В паузах между балами наступал полный штиль: «Наталья Николаевна вспоминала бывало, как в первые годы ее замужества ей иногда казалось, что она отвыкнет от звука собственного голоса, — так одиноко и однообразно протекали ее дни! Она читала до одури, вышивала часами с артистическим изяществом, но кроме доброй, беззаветно преданной Прасковьи, впоследствии вынянчившей всех ее семерых детей, ей не с кем было перекинуться словом. Беспричинная ревность уже в ту пору свила гнездо в сердце мужа и выразилась в строгом запрете принимать кого-либо из мужчин в его отсутствие, или когда он удалялся в свой кабинет. Для самых степенных друзей не допускалось исключения, и жене, воспитанной в беспрекословном подчинении, и в ум не могло прийти нарушить заведенный порядок» (А. П. Арапова).
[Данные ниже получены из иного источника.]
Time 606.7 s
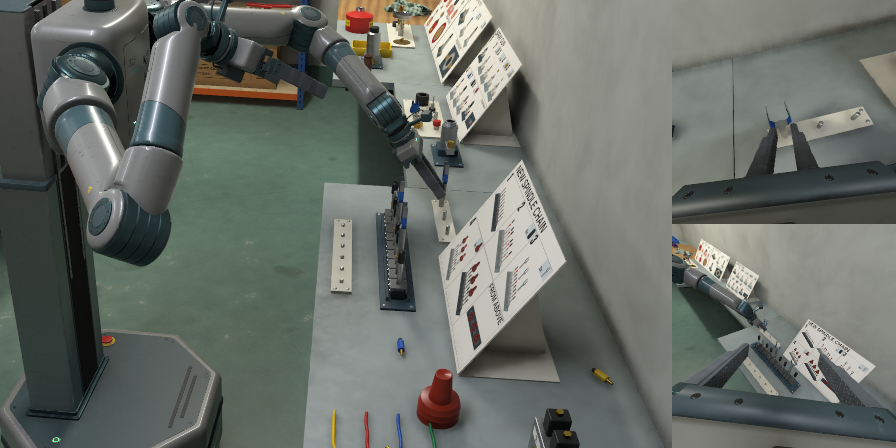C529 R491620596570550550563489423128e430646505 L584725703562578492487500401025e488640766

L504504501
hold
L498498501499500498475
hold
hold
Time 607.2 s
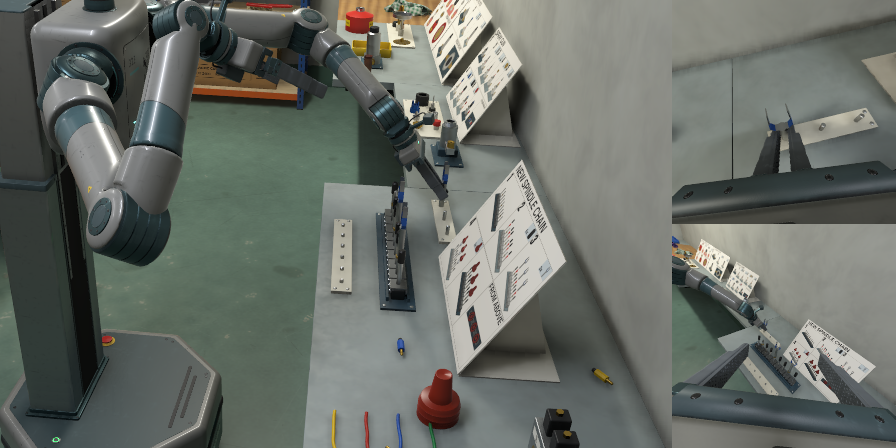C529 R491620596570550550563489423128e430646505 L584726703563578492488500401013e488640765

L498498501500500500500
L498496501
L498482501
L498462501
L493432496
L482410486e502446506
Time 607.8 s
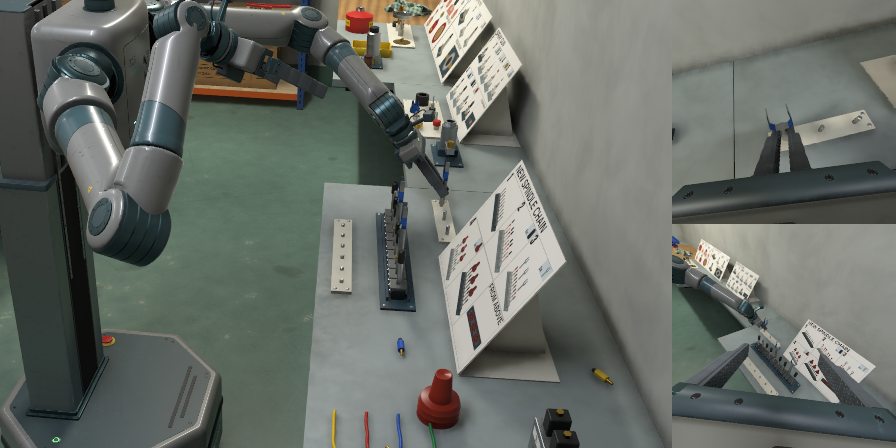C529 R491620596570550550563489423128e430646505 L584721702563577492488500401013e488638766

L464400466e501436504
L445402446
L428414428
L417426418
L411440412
«Возвращаясь к отношениям Натальи Николаевны и Смирновой, я добавлю, что они хоть и продолжали видеться часто и были на короткой дружеской ноге, пока Смирнова жила в Петербурге, но искренней симпатии между ними не было. Наталья Николаевна страдала от лишения того должного авторитета, которым Александра Осиповна завладела ей в ущерб, часто не щадя ее самолюбия. Смирнова, своей страстной натурой увлекшись Пушкиным не только как поэтом, не находила в нем желанного отклика. Она, избалованная легкими победами, объясняла это только пылкой страстью к жене, и это сознание накопляло в ее сердце затаенную зависть к сопернице.
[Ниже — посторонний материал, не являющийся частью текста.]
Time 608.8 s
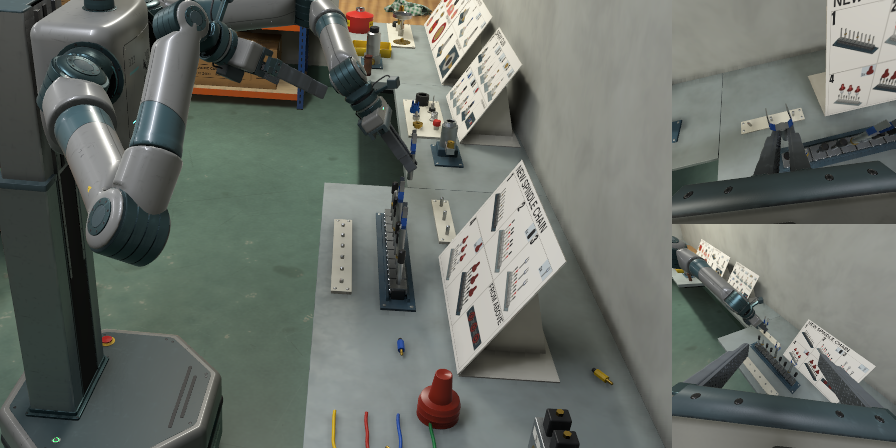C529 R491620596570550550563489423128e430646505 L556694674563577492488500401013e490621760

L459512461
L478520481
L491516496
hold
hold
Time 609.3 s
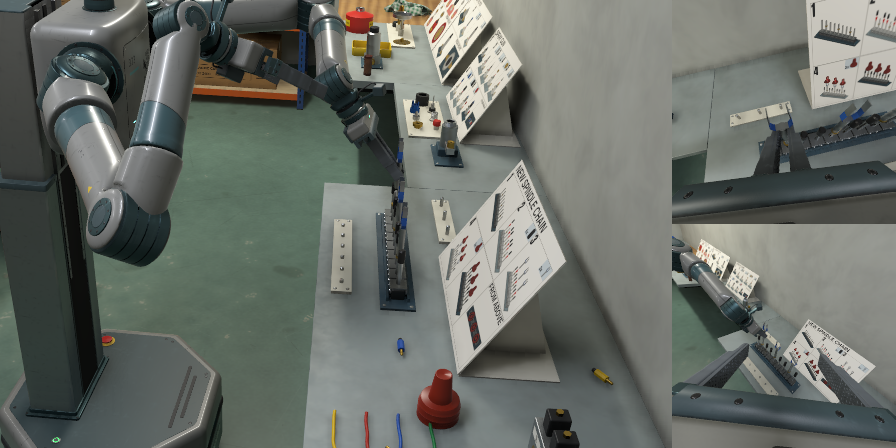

Этим только чувством объясняется тлеющее недоброжелательство, таким коварным светом озарившее личность жены Пушкина в мемуарах А. О. Смирновой» (А. П. Арапова).

Пушкин, женившись, получил возможность вступить в круг высшей аристократической знати, некоторые представители которой прежде осмеливались выказывать ему свое пренебрежение. Всего лишь год назад с Пушкиным случилась неприятная история, которую он никак не мог выбросить из головы. Однажды, кажется у А. Н. Оленина, С. С. Уваров, не любивший Пушкина, сказал о нем: «Что он хвалится своим происхождением от негра Аннибала, которого продали в Кронштадте (Петру Великому) за бутылку рому!» Булгарин, услыша это, не преминул воспользоваться случаем и повторил в «Северной пчеле» реплику Уварова. Пушкин ответил на нее стихами «Моя родословная» (Н. И. Греч).

Сам Пушкин любил писать эпиграммы и обращался с ними ко многим лицам. Но тут как будто на него написали эпиграмму. Как же ему теперь поступить? Какой предпринять шаг ему теперь, в ноябре 1831 года, в ту пору, когда его жена вошла в моду? Поэт писал графу Бенкендорфу:

«Генерал!.. Пользуюсь этим случаем, чтобы обратиться к вам по одному чисто личному делу. Внимание, которое вы всегда изволили мне оказывать, дает мне смелость говорить с вами обстоятельно и с полным доверием.

Около года тому назад в одной из наших газет была напечатана сатирическая статья, в которой говорилось о некоем литераторе, претендующем на благородное происхождение, в то время как он лишь мещанин во дворянстве. К этому было прибавлено, что мать его — мулатка, отец которой, бедный негритенок, был куплен матросом за бутылку рома.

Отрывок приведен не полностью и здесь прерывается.